My life in HELL!


sorabji.com: The Stalking Post: My life in HELL!
By The Watcher on Thursday, February 24, 2011 - 02:48 am:

    My life is a living hell.

    I have major Depression.

    I'm still fighting Social Security for my disability benefits.

    Those anti depressant medication ads on TV are a joke!

    Life with Major Depression isn't an inconveniance (I know my spelling is shit and I hope I finally got that word right) it is PAIN!!!!!!

    It hits you at every level of your being. Physically, Mentally, and Emotionally!!!

    My life is hell.


By The Watcher on Thursday, February 24, 2011 - 02:53 am:

    I am now experiencing the worst car repair experience of my life.

    My power steering was falling apart. It has been in the shop for a week. They are waiting for the second power steering pump to be delivered. And, have their fingers crossed that it will work.

    Stay tuned I'll post all the details later. This is a customer service disaster.


By Dr Pepper on Thursday, February 24, 2011 - 11:02 am:

    The Watcher, sorry to hear about the experience, I too have the same thing, except for Social Security, I have a place of employment.


By wisper on Friday, February 25, 2011 - 12:34 am:

    so heeeey Watcher, good to hear from you? :(


By The Watcher on Friday, February 25, 2011 - 04:35 am:

    Great news. My insurance company now wants me to see some sort of job councilor or something.

    Just what I need!!!

    Keep your eyes on the news for some nut going berzerk in Maryland. That will be me.

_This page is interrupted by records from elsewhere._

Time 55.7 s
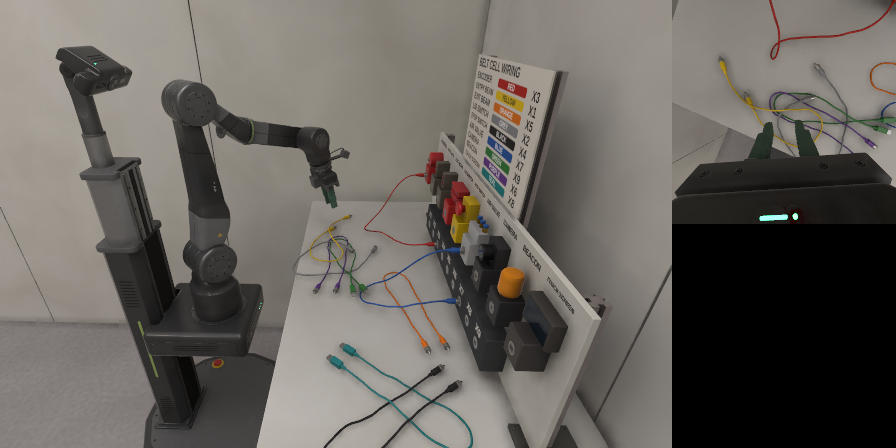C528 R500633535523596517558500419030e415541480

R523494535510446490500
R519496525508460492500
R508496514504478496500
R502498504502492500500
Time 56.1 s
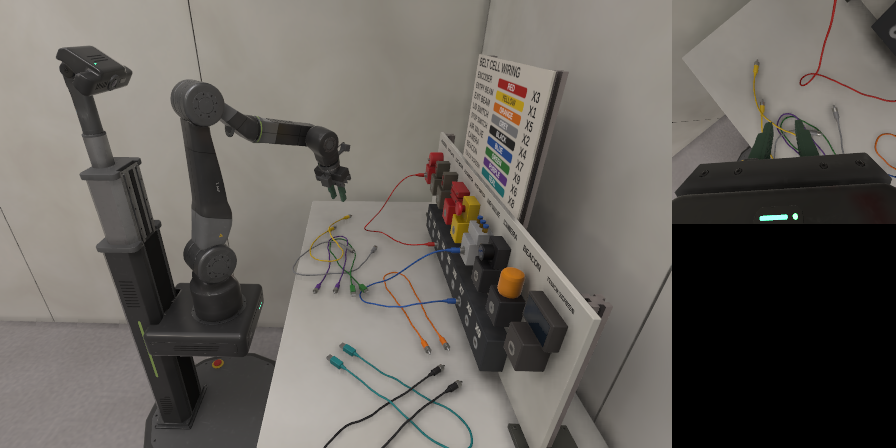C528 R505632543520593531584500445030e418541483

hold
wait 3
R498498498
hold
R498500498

By Dr Pepper on Friday, February 25, 2011 - 11:27 am:

    The Watcher, things will take some time to adjust, I do know about other people like you going through some difficult times. Just hang it there baby!


By The Watcher on Saturday, February 26, 2011 - 01:31 am:

    Today has been a very bad day.

    It's hard to explain. I feel like my mind is bouncing around inside my body like a superball (if you know what that is). And, at the same time it feels like I'm banging my head against the wall.

    I also feel very suicidal (you don't have to worry about me just yet).

    I think I need to see my psychiatrist. Maybe even go into the day hospital for a while.


By Dr Pepper on Saturday, February 26, 2011 - 05:30 pm:

    The Watcher, Call your local crisis hot-line. You don't have a companion? your lover? I assume your lonely.


By heather on Saturday, February 26, 2011 - 07:45 pm:

    Watcher, you've been saying this for 10 years. Get some help, get your shit together.

    </toughlove>

    An alternative: Let it all break down, all the way down, and find out you are just fine. My door was down there in the misery. YMMV


By The Watcher on Wednesday, March 16, 2011 - 07:57 am:

    You can actually say that I'm in the Looney Bin.

    I entered the Day Hospital program at St Joseph's Medical Center on Friday. It might help. But, I'm currently just as bad.

    I'll keep trying.

    "Aint it great to be crazy"


By J on Friday, March 18, 2011 - 11:05 am:

    Hang in there Watcher,I hope it helps.


By Oldman on Wednesday, April 27, 2011 - 12:56 am:

    Days are hard to complete and skies seem gray and tomorrows seem like rain.
    The only way you can be positive is to have a list of things that you will do in the next sunrise. When the day is done, you look at the list to see if you are alive and wait for the moon. Insignificant things drive you to anger that is hidden inside causing you to hate the loves of yesterday. You just can’t seem to be excited or interested in what was fun once upon a time long, long a go. Puff the Magic Dragon lived by the sea in a land of….. Bourbon dulls the blues or changes them to black. How do you finish the journey when you didn’t come close to being in the lead? How did you play the game? You’re not sure that you ever enter the arena and looked for the bull. Tonight, you have written your mind. Tomorrow, you will search for relief and hope for the sunshine and blue skies.


By heather on Wednesday, April 27, 2011 - 01:18 am:

    No.


By Oldman on Wednesday, April 27, 2011 - 11:12 am:

    That could be good. No, you never have that feeling or bad, no, tomorrow you will not look for a blue skies and sunshine. Maybe the weather person is just calling for rain.


By Daniel on Sunday, May 1, 2011 - 09:38 pm:

    Heather, seems someone else is pretending to be the official sorabjishrink, when everyone knows it is danielssss who has for sometime put up with the antics of said sorabjites. I just wanted to make sure that you and everyone else knew that Oldman is not Daniel. Sincerely, Daniel.

    In fact, who the hell is Oldman? I sorta like that title myself.


By The Watcher on Monday, May 2, 2011 - 03:49 am:

    I was released from the day hospital program on April 1. Hummmm. I just realized it was April Fools day.

    Isn't that weird.

    The staff was great. It really helped a lot. Especially after they added some more meds. Better living through chemistry.

    I just have to keep reminding myself that I do not want to go back to that place in my head. Especially every time my wife says she wants to come home from the nursing home.